What do you wish you could do more of during your work day?

  • Have to write RFCs and wish I could do more research and messing around
  • Keeping getting assigned to the rotation of doing “toil” work, or burning through tech debt. Wish I could do LESS of that.

What is DevSecOps? What is Compliance as Code? And how do they relate?

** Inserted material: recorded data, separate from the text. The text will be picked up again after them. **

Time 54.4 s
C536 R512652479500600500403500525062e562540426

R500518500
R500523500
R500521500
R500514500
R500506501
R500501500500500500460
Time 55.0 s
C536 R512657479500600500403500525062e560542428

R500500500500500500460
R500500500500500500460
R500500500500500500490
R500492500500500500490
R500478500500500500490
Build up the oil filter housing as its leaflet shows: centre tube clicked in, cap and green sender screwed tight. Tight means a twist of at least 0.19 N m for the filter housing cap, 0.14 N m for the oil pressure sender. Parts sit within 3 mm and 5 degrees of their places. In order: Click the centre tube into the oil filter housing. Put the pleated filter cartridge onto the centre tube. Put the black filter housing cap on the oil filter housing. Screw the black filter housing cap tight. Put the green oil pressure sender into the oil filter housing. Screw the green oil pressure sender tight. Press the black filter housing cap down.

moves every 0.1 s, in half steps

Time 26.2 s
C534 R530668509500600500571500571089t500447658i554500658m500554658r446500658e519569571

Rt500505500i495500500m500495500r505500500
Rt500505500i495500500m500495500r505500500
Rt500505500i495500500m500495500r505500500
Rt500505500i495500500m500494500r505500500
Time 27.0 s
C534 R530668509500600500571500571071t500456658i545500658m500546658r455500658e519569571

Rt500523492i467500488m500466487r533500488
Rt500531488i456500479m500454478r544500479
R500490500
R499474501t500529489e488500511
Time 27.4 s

  • Continuously improving your security mindset
  • Improve how you involve security in your process
  • Bake security into your CI
  • Architect the underlying platform so that certain things aren’t possible
    • Don’t expose certain ports
    • Don’t make public load balancers
    • Don’t allow DBs without a password
  • Twistlock for runtime vulnerability
  • HackerOne for security checks and bug bounties
  • Terraform sentinel
  • Open Policy Agent
  • If you do a security audit or pen test, should the results be shared with the whole team?
    • At least to an extent, but at a huge org, can you trust that every single person wouldn’t exploit something, or leak something?
  • Does your security team have definitions for what is actually secure? Or is it “I know it when I see it” kind of thing

How do you do config management?

  • Do you use Ansible? Do you do GitOps?
  • What is config management?
    • Usually a declarative manner of saying what is running on a server. What is installed, what files are present
    • Tools like:
      • Ansible
      • Chef
      • Puppet
      • AWS SSM
  • Whatever tool you go with, try to get a single tool for the whole org, so that things are standardized. Having it segmented across the org is a pain and makes things incompatible

Can we start with the simple solution please?

  • Spend a lot of time talking people down from really complex, over the top solutions. Why do people not want to start simple?
  • “Perfection is achieved, not when there is nothing more to add, but when there is nothing left to take away” - Antoine de Saint-Exupery
  • Does the team have so much time that they can spend all their time working on these complex problems?